Тем самым восстанавливается убеждение Сократа в том, что нравственное знание, познание добра куда существеннее для человека, чем научное познание окружающего мира. Но Астафьев не хочет, чтобы это преимущество этики превращалось в ее господство над логикой, ибо считает: «в действительной жизни признание одной руководящей силы, признание безусловности логики (данного), как и безусловности воли (стремления), приводит к таким враждебным явлениям, как отрицание личности, человечества, истории, искусства, религии, права и т. п., – к нигилизму, индифферентизму и квиэтизму; поэтому, с точки зрения житейской мудрости, желательно совмещение в ней двух начал: теоретического, условного, реалистического с этическим, безусловным, идеалистическим – желателен дуализм» [16: 110].
Мы видим, что уже молодой Астафьев решительно отдает предпочтение Канту перед Платоном, то есть занимает позицию, диаметрально противоположную позиции своего наставника Юркевича, – и делает это потому, что Платон (любимец Юркевича) слеп к значению личности, а Кант (осуждаемый Юркевичем за «субъективизм») был фактически первым, кто ясно осознал это значение.
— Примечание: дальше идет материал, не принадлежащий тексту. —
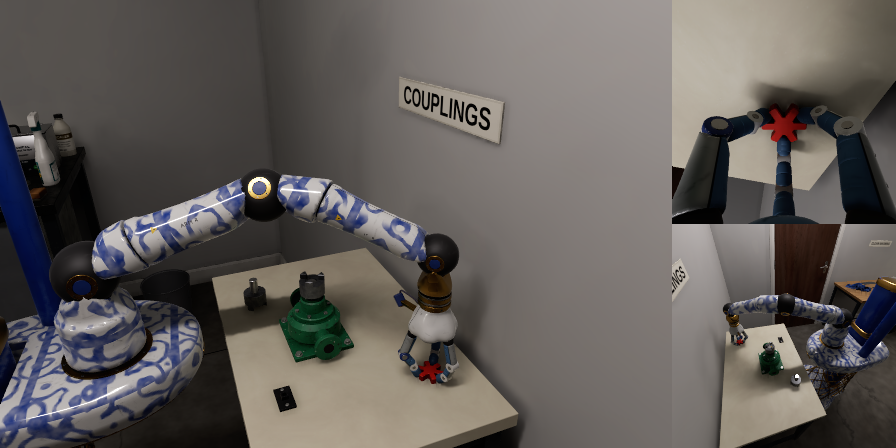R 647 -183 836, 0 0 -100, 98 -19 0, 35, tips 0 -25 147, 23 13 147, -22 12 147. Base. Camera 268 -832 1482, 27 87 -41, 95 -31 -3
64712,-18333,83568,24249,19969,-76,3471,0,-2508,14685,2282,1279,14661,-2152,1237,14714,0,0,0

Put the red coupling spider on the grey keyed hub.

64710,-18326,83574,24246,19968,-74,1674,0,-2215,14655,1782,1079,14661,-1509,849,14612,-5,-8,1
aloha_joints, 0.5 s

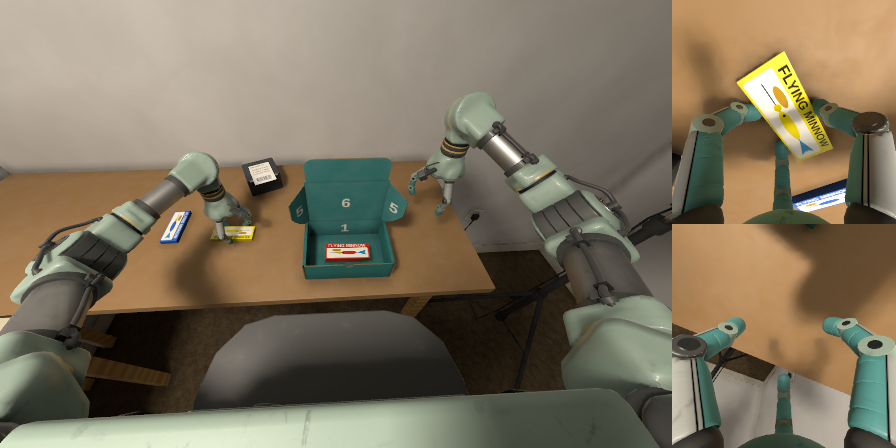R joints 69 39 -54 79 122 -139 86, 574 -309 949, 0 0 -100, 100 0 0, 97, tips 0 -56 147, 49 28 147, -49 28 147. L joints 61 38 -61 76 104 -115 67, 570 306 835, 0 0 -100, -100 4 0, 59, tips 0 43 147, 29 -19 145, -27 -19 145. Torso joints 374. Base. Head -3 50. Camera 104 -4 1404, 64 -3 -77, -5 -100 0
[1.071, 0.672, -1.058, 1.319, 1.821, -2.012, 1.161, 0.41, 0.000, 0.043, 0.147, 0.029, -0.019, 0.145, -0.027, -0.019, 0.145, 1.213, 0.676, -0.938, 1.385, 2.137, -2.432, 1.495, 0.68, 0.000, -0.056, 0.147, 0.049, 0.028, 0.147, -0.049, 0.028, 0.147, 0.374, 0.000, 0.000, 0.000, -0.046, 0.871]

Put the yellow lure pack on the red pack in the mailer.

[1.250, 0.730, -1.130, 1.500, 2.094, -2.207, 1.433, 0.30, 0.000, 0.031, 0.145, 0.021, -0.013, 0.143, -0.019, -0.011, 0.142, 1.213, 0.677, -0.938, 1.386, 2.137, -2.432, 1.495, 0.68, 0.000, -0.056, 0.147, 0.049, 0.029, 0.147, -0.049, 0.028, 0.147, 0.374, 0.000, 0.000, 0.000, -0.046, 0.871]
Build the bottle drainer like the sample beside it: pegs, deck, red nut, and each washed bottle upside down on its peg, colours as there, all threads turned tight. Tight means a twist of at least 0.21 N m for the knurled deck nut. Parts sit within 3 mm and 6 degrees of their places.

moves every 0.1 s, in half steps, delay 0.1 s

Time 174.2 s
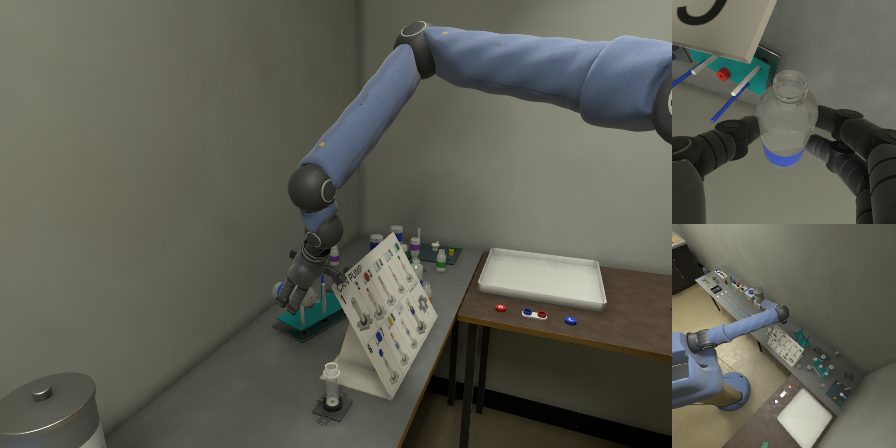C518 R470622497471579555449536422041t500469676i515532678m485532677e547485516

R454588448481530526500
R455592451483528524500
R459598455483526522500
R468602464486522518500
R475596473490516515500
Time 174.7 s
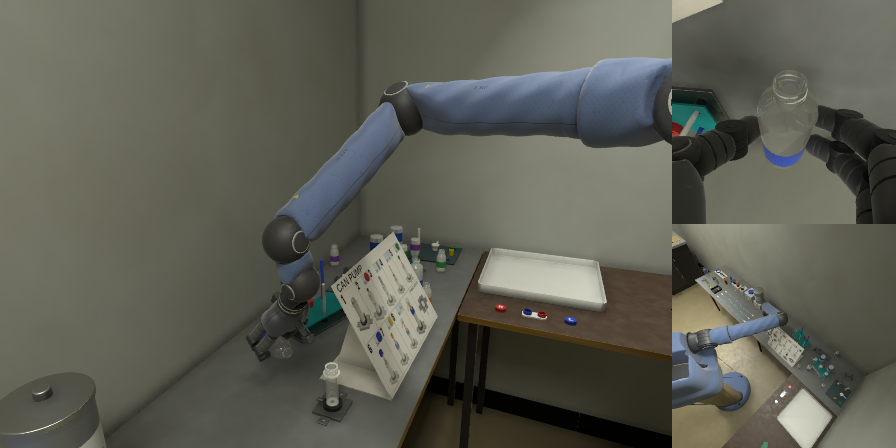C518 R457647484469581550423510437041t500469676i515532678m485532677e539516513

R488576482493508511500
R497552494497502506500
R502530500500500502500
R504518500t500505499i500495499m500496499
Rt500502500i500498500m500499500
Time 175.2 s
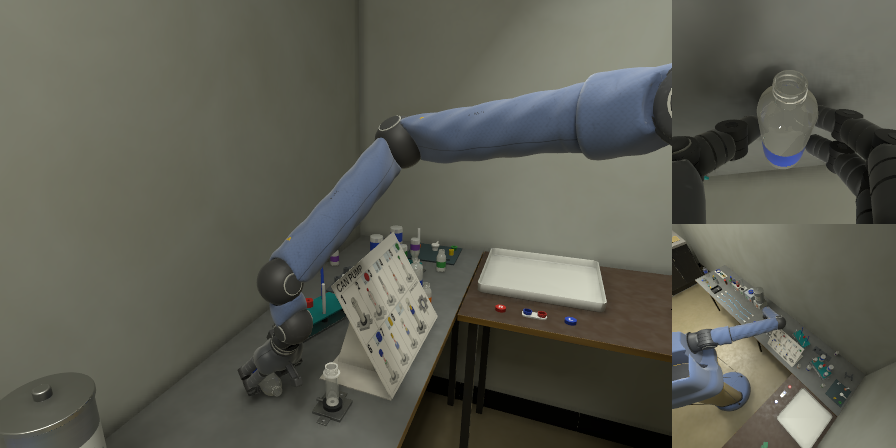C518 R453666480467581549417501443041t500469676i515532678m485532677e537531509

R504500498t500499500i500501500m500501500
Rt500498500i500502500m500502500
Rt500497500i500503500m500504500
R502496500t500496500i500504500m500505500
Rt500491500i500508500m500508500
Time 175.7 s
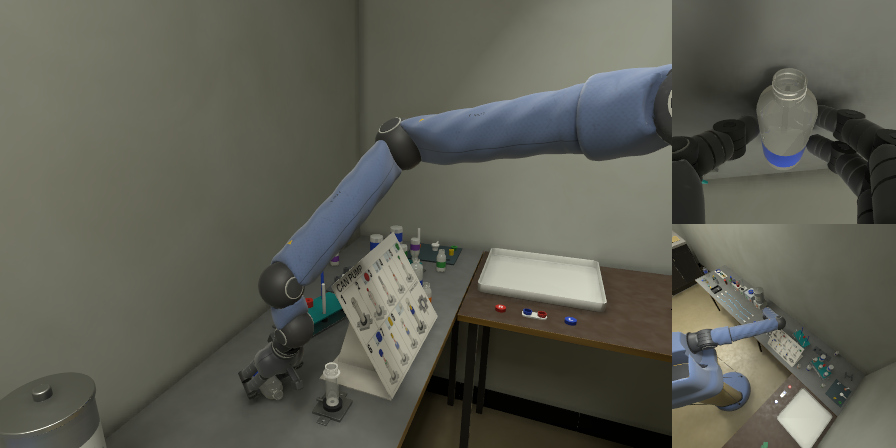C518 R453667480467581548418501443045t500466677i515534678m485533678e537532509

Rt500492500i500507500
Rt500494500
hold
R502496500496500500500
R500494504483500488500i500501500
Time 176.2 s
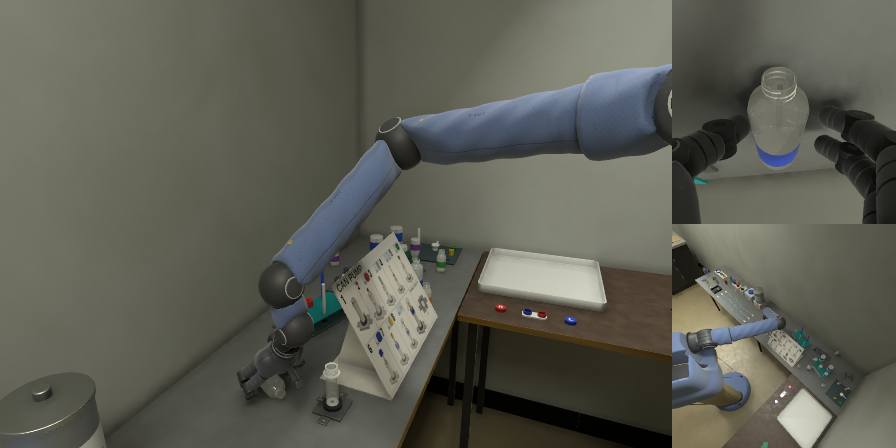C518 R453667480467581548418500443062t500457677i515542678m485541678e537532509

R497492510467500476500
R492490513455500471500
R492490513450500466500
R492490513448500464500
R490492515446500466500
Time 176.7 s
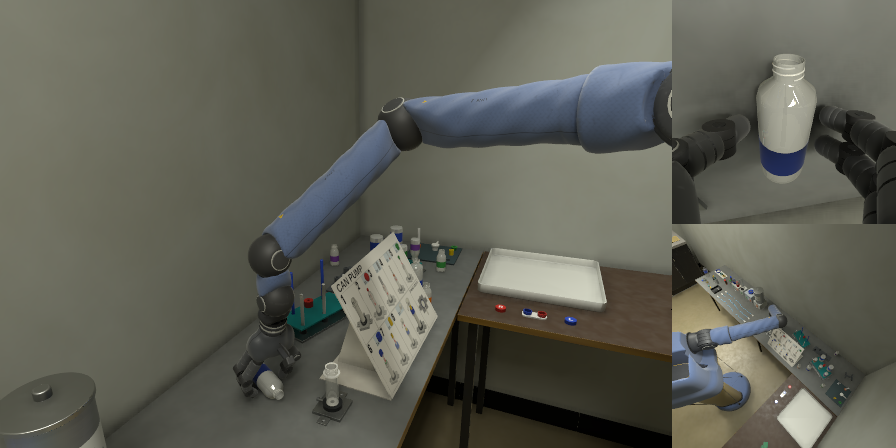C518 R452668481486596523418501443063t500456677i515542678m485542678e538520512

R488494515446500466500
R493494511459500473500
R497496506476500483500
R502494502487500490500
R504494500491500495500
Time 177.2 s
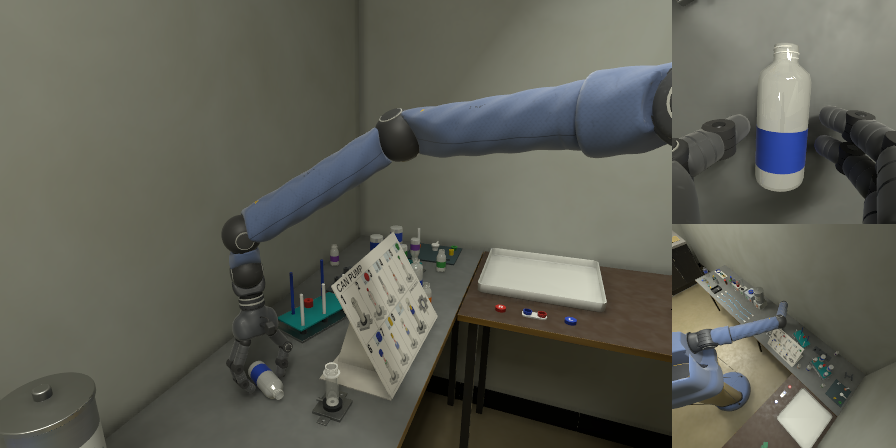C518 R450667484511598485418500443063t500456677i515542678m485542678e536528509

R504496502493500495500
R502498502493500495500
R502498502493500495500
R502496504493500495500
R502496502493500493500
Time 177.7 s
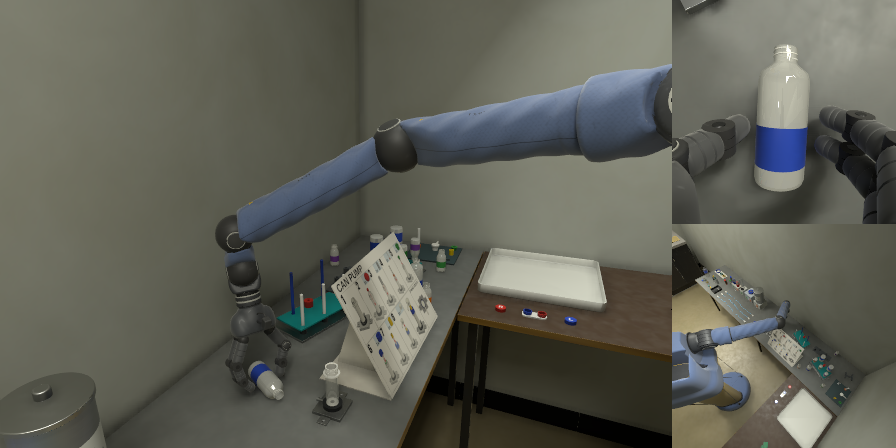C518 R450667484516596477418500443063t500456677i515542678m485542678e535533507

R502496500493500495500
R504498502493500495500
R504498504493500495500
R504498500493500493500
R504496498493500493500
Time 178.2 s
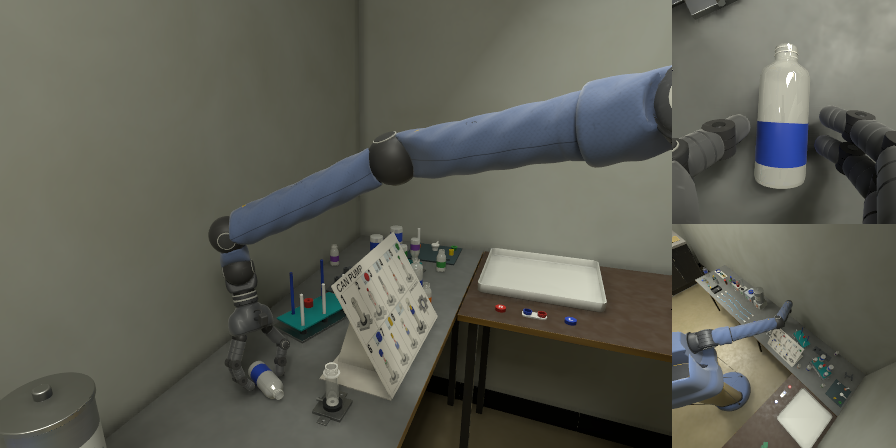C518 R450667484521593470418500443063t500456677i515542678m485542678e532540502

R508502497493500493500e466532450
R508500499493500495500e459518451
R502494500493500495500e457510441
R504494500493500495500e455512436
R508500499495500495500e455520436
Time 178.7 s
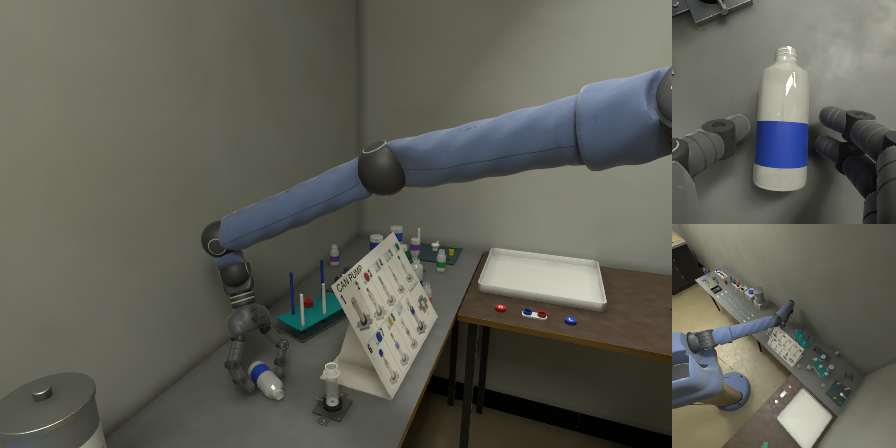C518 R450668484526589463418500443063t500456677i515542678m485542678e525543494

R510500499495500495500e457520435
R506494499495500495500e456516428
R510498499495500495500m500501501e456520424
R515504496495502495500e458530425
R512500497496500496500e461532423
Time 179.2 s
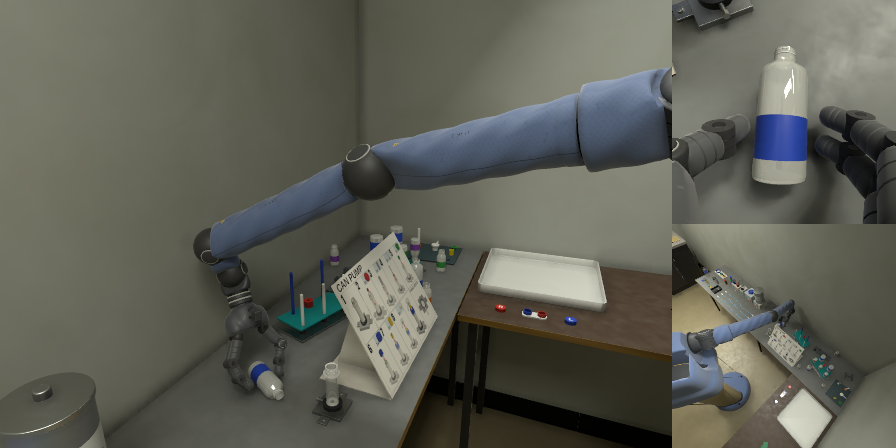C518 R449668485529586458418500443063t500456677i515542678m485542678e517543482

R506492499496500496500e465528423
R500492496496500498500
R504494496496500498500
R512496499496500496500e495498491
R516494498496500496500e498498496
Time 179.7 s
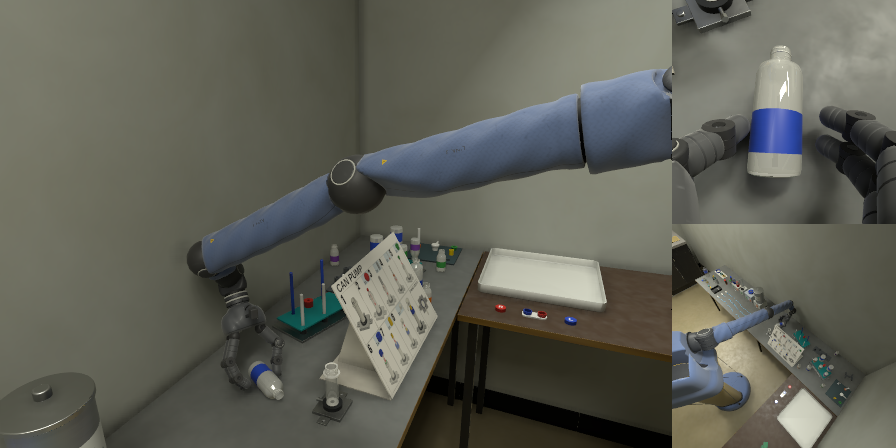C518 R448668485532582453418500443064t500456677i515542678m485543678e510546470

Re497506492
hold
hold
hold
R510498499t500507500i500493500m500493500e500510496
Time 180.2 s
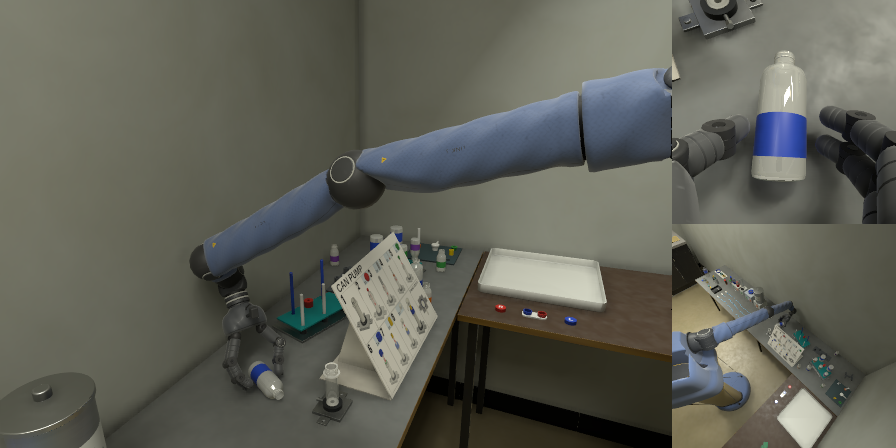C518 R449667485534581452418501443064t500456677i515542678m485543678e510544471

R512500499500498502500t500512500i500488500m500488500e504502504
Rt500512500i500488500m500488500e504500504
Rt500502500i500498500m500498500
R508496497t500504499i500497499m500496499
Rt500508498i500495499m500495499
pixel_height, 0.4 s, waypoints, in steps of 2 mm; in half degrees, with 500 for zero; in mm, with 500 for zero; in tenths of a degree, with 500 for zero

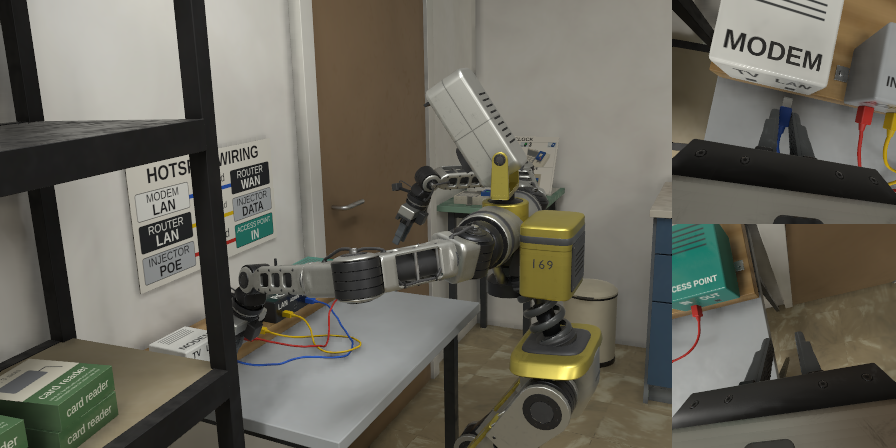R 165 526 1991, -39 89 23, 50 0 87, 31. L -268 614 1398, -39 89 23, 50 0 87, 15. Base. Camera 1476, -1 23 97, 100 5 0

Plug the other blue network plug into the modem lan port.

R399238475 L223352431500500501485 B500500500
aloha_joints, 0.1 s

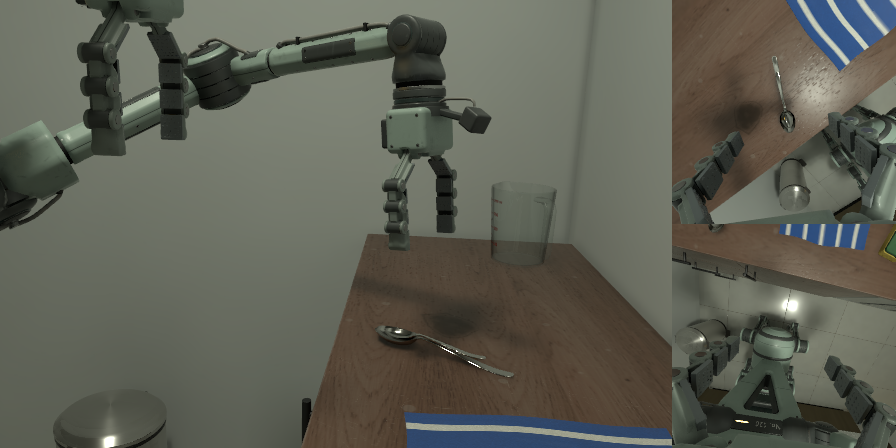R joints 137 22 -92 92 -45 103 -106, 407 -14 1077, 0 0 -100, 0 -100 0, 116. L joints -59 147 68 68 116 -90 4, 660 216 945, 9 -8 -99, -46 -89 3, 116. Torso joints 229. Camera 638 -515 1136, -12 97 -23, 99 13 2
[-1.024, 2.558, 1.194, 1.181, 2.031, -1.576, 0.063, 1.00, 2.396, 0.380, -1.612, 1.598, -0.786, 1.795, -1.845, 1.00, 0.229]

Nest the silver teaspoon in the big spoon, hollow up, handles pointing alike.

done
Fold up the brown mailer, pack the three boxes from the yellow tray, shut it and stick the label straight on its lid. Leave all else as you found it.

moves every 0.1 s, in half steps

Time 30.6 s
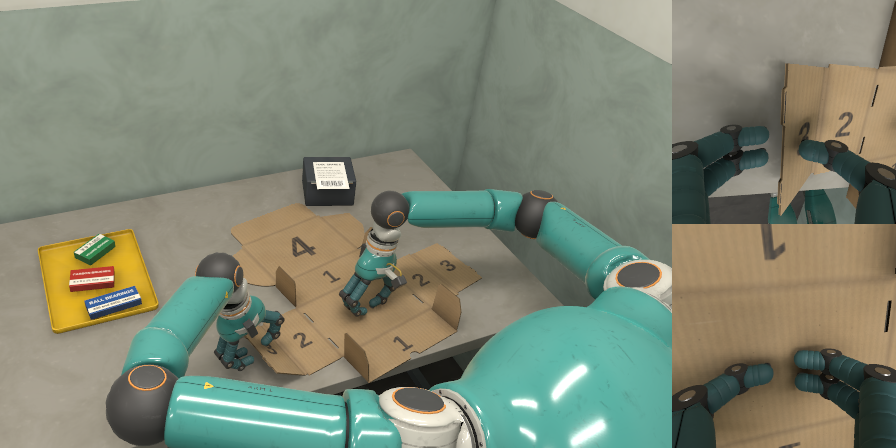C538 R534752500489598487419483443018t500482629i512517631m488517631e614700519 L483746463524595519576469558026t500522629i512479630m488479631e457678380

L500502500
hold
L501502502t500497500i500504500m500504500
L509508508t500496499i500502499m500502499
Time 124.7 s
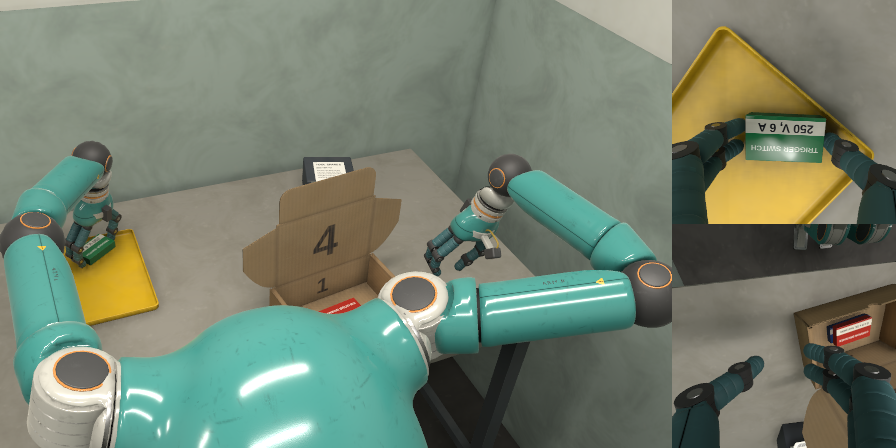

Так как П. Д. Юркевич рассматривается сегодня как один из непосредственных предшественников «религиозной философии», указанное обстоятельство говорит о многом.
К сожалению, считает Астафьев, Кант не был последовательным дуалистом, ибо «отнес свободу – условие нравственной деятельности, в область нумена, вещи в себе». Тем самым он «придал нравственному началу метафизическое значение – примат над логическим, и этою ошибкою много затемнил ясное понимание задач философии» [16: 50]. Отрицание «области нумена», то есть вещей-в-себе, указывает на то, что Астафьев ограничивает любое знание областью явлений. Но если познание «объективных» предметов в этой области может быть только условным (или косвенным), то познание норм и потребностей самого субъекта является здесь безусловным (или непосредственным). Тем не менее, подобный дуализм означает, что любые законы и нормы духа имеют «значение только субъективных, общегодных орудий духа нашего, с которыми мы никогда не можем разбить гнетущих нас стен темницы, в которой неумолимо стережет нас наша собственная индивидуальность!». Астафьев признаёт, что его выводы «кажутся ужасными», но считает, что примирение с ними достигается «в жизни, то есть в истории, религии, искусстве и т.д.» [16: 114].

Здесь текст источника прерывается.